82. СКЛЕЙКА С СОВМЕЩЕНИЕМ – ФЛИНТ – КРУПНЫЙ ПЛАН. Мы видим его, и нам кажется, что он сидит все на том же кресле в стиле Сааринена. Потом КАМЕРА ОТЪЕЗЖАЕТ, и мы обнаруживаем, что он сидит на какой-то машине, похожей на кресло. Поговорим немного об этой машине. Это машина ужаса, ребята. А это значит, что она не должна напоминать нечто из сериала 1942 года «Убийца шпионов против Скорпиона» или дурацкие игрушки из фильмов с Джеймсом Бондом. Это должно быть нечто простое, но пугающее, нечто вроде тех машин, которые нам знакомы и любимы нами, что-то вроде машин смерти, таких как электрический стул, гильотина, виселица – словом, нечто столь же простое, как нож или бомба. Эта машина несложна и не создана для комфорта. Если сможете вызвать в себе это чувство, вы поймете, о чем речь. Если человека пристегнуть к такой машине, инфаркт будет гарантирован. Представьте себе камеру для электрошоковой терапии, с резиновым покрывалом и электродами. Содрогнитесь! Машиной управляет Бармайер, которого мы видим, когда КАМЕРА ОТЪЕЗЖАЕТ от Флинта. Мы также видим Калисту и 1-го Вице-Президента. Калиста наклоняется – и целует Флинта в губы.

КАЛИСТА:

– Ты еще в сознании?

ФЛИНТ:

– Какой иннинг[14] в игре?

КАЛИСТА:

– Подходит к концу девятый, Дерек.

Бармайер становится рядом с Калистой. Похоже, ему не терпится рассказать Флинту, что с ним вот-вот произойдет.

ДОКТОР БАРМАЙЕР:

– Вы знакомы с романом Оруэлла «1984»? (Флинт не реагирует, и герр Доктор продолжает.) В книге этой просвещенное правительство старается сломать Уинстона Смита, заставить его поделиться информацией, которая им нужна…

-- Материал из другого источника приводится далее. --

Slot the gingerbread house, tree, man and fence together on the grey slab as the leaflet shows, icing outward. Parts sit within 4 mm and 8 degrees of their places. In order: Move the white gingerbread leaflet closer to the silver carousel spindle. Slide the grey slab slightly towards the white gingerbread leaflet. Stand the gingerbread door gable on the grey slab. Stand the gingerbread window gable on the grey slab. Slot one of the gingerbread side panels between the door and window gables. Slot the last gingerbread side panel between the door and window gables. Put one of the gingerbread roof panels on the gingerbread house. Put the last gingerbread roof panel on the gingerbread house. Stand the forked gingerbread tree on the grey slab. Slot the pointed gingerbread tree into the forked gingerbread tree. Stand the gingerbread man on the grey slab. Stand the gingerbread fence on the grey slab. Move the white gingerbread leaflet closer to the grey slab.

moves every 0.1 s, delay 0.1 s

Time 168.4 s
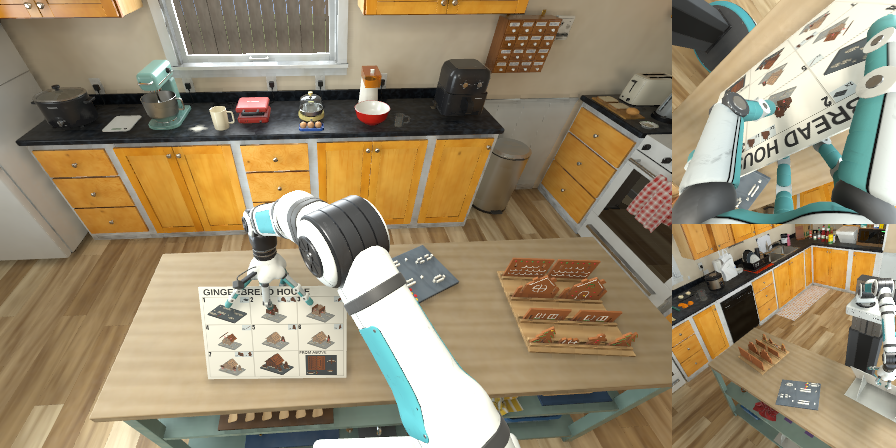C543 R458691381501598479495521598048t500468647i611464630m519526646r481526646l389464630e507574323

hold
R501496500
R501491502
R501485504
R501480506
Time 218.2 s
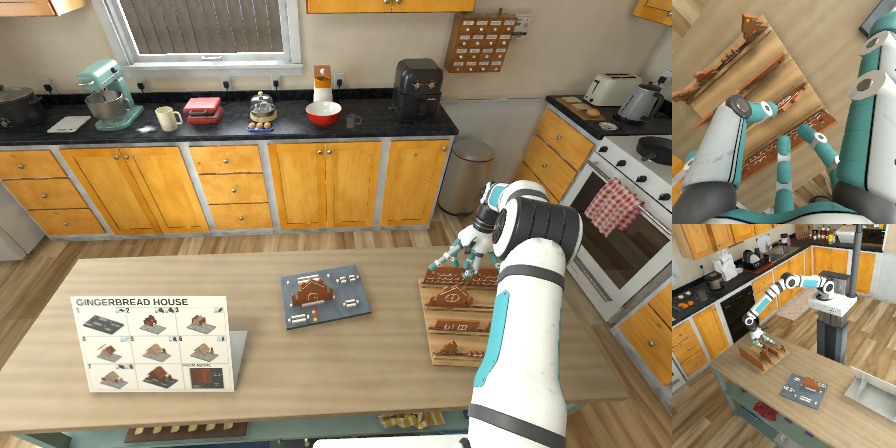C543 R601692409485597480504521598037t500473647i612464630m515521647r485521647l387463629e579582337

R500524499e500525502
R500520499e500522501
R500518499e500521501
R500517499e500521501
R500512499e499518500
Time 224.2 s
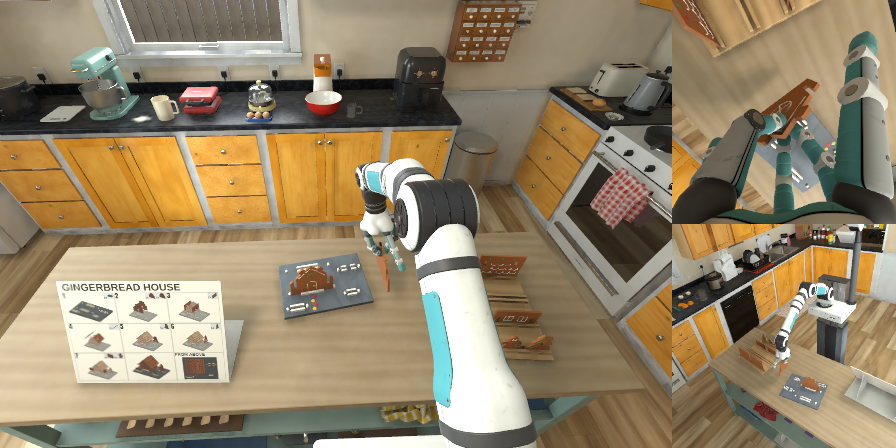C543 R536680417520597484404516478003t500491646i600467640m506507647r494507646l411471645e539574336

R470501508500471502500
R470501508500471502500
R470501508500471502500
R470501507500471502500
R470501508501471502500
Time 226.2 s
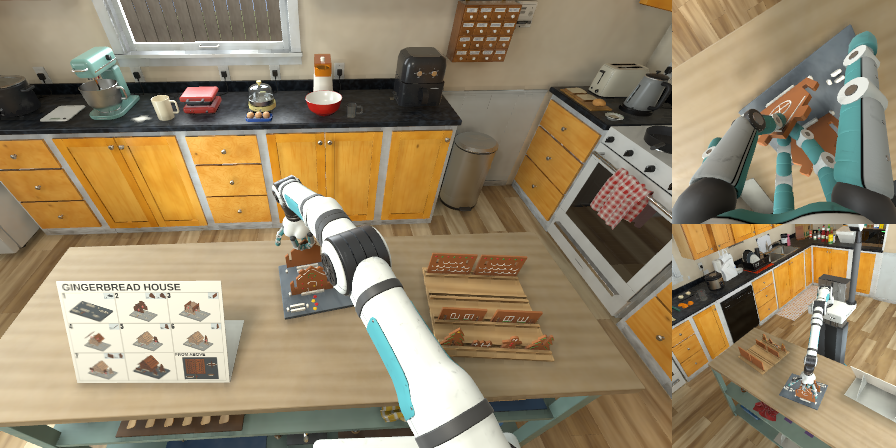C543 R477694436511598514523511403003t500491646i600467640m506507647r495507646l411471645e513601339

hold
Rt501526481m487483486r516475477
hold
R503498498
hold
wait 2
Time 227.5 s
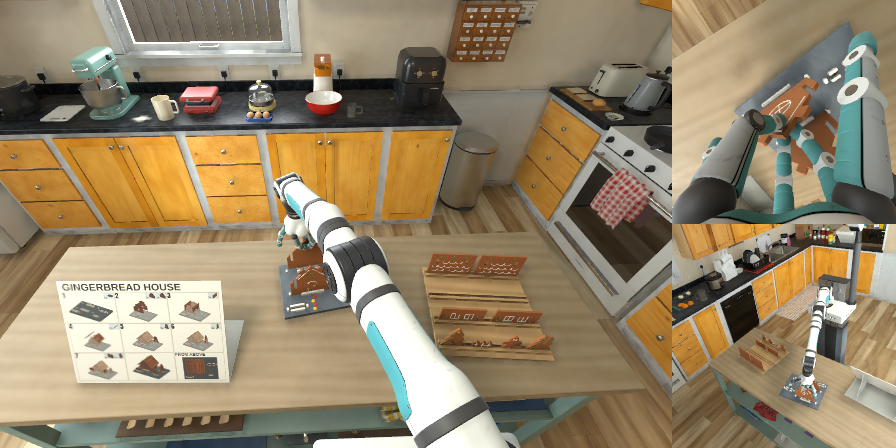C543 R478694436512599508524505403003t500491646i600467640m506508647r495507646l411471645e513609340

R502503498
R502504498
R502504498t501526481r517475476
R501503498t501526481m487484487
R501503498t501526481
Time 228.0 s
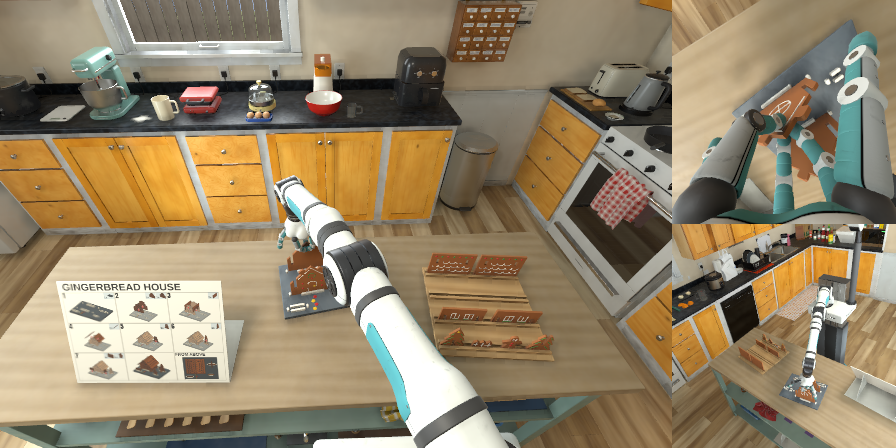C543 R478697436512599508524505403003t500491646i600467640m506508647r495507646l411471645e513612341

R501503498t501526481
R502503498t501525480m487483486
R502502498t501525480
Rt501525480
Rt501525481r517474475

Калиста поглаживает лицо Флинта кончиками пальцев.

ДОКТОР БАРМАЙЕР:

– Они знают, что каждым человеком владеет глубоко скрытый страх, нечто особенное и мощное, то, что прячется обычно в самых потаенных уголках мозга. Они находят этот страх Смита, они помещают это нечто в Комнату 101 (как они ее называют), потом туда же приводят Уинстона Смита, и он ломается, потому что он в состоянии вынести любую пытку, которую они могут изобрести… любую, кроме того, что он боится более всего. Ему говорят, что у правительства множество таких Комнат 101, в каждой скрыт иной немыслимый ужас, каждая разновидность которого подобрана для конкретного человека.

КАЛИСТА:

– Эта машина позволит нам заглянуть в твой таламус[15], Дерек.

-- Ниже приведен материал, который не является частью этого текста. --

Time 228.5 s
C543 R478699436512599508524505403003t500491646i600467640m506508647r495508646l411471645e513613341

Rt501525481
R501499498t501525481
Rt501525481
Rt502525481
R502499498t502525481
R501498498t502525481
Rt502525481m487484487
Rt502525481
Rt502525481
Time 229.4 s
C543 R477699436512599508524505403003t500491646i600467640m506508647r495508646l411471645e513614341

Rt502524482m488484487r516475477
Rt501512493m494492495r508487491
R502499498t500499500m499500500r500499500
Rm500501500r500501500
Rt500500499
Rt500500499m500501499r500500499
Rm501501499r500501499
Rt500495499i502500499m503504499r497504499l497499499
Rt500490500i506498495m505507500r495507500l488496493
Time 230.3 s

Она гладит его лоб, ерошит волосы.

КАЛИСТА:

– Там мы обнаружим то, что лежит за дверями твоей Комнаты 101. Это очень страшный способ ломки человека, дорогой мой, поэтому я придерживала его на крайний случай… Но ты не оставил нам никаких альтернатив. (Пауза, и затем с дрожью в голосе) Мы должны взломать тебя, Дерек.

Она кивает Бармайеру, и тот, вернувшись к пульту управления, щелкает выключателем. Контакты искрят… и тело Флинта начинает дергаться, когда по нему проходит ток.

Боль! Бармайер наблюдает за Флинтом, и усиливает напряжение. Флинт дергается еще сильнее, и сейчас в КАДРЕ ЕГО ЗРАЧКИ, СУЗИВШИЕСЯ ДО ТОЧЕК.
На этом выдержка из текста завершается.